If you drive fewer than 12,000 miles a year, you should tell your auto-insurance company to take a hike, entrepreneur Chris Gay contends. He’s the founder and president of MileMeter, a Dallas company that last year became the nation’s first to charge drivers for auto insurance by the mile.

Gay’s an Army brat who came to Texas to swim competitively at The University of Texas, then dove into commercial real estate and nearly drowned in the dot-com boom. He eventually joined his father in defense contracting but, in the back of his mind, always believed the auto-insurance industry was ripe for change.

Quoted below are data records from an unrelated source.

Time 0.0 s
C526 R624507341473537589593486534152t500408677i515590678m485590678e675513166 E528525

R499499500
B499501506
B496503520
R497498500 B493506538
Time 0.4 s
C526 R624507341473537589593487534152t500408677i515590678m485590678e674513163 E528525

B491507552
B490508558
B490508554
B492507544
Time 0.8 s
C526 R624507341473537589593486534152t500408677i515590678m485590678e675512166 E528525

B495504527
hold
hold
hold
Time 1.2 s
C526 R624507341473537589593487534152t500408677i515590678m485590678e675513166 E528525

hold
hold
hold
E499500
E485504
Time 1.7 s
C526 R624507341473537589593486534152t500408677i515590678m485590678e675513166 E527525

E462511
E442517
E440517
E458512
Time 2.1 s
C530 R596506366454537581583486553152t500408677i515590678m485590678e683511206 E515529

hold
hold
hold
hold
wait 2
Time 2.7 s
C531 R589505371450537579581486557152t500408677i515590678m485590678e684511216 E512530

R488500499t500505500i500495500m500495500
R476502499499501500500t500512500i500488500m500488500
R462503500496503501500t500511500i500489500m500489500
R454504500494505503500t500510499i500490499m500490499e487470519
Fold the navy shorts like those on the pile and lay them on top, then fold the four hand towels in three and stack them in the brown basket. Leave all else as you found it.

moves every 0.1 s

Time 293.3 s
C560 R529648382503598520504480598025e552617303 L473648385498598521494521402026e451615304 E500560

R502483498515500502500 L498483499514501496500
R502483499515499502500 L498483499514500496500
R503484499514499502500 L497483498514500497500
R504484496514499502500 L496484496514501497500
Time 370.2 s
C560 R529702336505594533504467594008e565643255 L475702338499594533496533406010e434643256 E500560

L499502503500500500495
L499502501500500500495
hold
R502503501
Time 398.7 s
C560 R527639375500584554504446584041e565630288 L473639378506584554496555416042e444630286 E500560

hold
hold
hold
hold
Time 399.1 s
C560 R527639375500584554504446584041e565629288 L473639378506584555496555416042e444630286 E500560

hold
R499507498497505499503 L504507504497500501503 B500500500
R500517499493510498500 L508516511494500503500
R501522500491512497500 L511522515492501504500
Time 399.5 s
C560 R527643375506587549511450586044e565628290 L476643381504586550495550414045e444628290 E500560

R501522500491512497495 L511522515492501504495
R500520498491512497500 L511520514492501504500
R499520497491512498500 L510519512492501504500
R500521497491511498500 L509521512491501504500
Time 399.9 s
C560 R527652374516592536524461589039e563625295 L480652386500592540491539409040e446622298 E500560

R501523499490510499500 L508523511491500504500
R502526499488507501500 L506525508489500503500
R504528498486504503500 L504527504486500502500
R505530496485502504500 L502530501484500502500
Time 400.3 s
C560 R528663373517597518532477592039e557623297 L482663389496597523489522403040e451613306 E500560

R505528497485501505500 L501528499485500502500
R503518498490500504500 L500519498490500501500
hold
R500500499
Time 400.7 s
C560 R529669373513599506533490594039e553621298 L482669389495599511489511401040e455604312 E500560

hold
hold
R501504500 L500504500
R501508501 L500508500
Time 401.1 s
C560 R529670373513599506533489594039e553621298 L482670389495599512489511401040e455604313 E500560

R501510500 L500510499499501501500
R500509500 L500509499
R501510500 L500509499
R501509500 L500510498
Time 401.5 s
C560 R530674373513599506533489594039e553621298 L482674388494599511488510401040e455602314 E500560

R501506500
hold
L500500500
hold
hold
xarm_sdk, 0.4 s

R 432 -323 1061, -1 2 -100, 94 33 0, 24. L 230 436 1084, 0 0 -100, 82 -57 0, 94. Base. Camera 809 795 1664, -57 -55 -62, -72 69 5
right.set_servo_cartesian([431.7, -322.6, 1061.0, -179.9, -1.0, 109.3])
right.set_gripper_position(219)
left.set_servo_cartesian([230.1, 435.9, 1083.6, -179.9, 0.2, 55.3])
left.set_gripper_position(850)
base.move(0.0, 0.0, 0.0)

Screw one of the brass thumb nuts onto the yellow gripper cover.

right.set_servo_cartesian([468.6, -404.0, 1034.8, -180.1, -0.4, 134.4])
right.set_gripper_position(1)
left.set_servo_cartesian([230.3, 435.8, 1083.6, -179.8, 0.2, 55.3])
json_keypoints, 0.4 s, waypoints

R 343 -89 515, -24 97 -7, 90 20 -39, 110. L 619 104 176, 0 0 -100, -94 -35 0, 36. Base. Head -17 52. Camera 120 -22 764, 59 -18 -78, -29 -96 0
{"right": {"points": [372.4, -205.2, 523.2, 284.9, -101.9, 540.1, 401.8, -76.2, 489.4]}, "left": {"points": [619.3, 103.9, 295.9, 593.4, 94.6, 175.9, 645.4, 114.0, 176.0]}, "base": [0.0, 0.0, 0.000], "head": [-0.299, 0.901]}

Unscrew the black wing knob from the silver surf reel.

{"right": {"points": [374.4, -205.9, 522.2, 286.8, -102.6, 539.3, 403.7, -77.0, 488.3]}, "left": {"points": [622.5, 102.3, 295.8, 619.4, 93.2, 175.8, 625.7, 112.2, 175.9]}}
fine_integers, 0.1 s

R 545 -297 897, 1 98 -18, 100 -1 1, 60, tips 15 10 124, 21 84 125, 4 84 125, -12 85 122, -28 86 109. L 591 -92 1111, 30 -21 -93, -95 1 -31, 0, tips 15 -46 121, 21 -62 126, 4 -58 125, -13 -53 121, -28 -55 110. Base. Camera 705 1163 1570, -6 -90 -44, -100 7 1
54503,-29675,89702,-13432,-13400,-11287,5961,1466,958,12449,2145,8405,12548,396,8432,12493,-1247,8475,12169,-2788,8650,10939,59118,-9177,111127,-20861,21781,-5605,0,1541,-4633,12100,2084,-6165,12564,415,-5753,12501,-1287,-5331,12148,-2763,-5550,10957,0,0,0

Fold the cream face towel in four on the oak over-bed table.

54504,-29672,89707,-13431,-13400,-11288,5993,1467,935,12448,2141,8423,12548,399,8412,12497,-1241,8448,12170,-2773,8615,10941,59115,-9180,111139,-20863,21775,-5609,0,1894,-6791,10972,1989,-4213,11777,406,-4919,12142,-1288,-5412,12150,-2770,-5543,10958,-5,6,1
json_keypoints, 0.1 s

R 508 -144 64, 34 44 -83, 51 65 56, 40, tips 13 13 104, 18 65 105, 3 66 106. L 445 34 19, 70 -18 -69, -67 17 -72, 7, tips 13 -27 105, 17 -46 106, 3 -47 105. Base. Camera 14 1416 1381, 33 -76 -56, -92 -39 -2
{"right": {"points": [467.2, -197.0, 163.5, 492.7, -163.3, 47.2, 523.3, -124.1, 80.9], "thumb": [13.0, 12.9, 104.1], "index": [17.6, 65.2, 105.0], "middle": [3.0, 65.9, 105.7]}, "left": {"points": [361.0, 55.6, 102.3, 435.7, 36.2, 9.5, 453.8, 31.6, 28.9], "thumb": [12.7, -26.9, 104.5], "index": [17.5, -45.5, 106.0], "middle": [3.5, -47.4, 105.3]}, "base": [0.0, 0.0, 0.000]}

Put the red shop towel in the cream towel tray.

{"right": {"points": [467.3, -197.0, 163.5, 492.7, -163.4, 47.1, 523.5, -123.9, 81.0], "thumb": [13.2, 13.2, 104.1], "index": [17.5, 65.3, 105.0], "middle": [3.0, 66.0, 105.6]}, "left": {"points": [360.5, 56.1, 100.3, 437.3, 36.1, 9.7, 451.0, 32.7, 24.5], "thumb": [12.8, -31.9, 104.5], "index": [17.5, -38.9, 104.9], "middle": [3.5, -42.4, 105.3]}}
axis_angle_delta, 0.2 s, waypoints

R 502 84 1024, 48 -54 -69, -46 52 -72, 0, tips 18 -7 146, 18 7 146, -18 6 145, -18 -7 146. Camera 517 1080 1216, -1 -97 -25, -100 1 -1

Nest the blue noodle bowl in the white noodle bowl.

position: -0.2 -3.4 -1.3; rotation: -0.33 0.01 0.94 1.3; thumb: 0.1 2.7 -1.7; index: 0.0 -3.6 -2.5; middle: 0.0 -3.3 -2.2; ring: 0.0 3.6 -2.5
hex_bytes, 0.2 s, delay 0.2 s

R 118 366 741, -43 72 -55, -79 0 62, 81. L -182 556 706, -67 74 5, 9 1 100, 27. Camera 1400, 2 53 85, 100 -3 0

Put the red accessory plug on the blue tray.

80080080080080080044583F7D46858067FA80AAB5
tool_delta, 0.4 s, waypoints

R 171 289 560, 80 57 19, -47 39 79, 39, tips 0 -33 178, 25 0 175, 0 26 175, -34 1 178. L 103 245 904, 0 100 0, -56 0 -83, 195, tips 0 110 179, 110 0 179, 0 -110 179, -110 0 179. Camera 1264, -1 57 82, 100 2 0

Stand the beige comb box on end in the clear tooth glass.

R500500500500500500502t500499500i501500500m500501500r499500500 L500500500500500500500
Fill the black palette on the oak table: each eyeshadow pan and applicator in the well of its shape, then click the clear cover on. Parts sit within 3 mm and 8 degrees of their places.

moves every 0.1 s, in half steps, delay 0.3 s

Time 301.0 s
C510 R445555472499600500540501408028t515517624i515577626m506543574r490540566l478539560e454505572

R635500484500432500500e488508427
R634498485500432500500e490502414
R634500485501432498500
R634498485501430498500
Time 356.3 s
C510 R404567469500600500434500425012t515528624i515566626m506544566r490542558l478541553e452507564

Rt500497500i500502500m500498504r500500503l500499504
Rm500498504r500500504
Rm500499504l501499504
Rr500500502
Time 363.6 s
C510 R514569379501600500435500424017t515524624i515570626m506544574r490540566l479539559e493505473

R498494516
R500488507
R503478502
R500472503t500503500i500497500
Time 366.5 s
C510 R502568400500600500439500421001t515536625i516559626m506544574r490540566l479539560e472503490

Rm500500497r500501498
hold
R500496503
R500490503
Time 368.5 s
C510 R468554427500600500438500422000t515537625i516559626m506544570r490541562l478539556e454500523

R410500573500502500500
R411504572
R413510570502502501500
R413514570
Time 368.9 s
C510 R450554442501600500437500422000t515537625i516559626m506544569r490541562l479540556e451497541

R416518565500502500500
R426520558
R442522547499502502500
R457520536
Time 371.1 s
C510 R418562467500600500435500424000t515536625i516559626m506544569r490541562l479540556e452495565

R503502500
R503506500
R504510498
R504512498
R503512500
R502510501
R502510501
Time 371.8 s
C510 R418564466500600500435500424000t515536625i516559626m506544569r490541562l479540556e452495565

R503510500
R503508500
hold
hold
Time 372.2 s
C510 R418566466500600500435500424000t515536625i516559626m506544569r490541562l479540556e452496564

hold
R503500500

It helped that the Texas Legislature revised insurance laws in 2001 to allow a cents-per-mile alternative to traditional dollars-per-year pricing. With his wife’s blessings, some personal savings, and the backing of venture capitalists—after almost 200 rejections—Gay issued the company’s first by-the-mile insurance policy in October 2008.

Texas is the country’s second-largest auto-insurance market, Gay says, even though 20 percent of the state’s drivers are uninsured. Which they might not be, he says, if they would buy auto insurance like people pre-pay for cellphone service: purchase between 1,000 and 6,000 miles of coverage at a time by credit card, online. The company’s target market: people who don’t drive a lot—those who work from home, use public transportation, live in small towns, own multiple cars, or are college students.

MileMeter recently consolidated its three offices into one in downtown Dallas. The company employs fewer than 100 people, though Gay won’t disclose exactly how many for competitive reasons. “We are extremely financially healthy,” he says. “It’s made the insurance industry take notice.”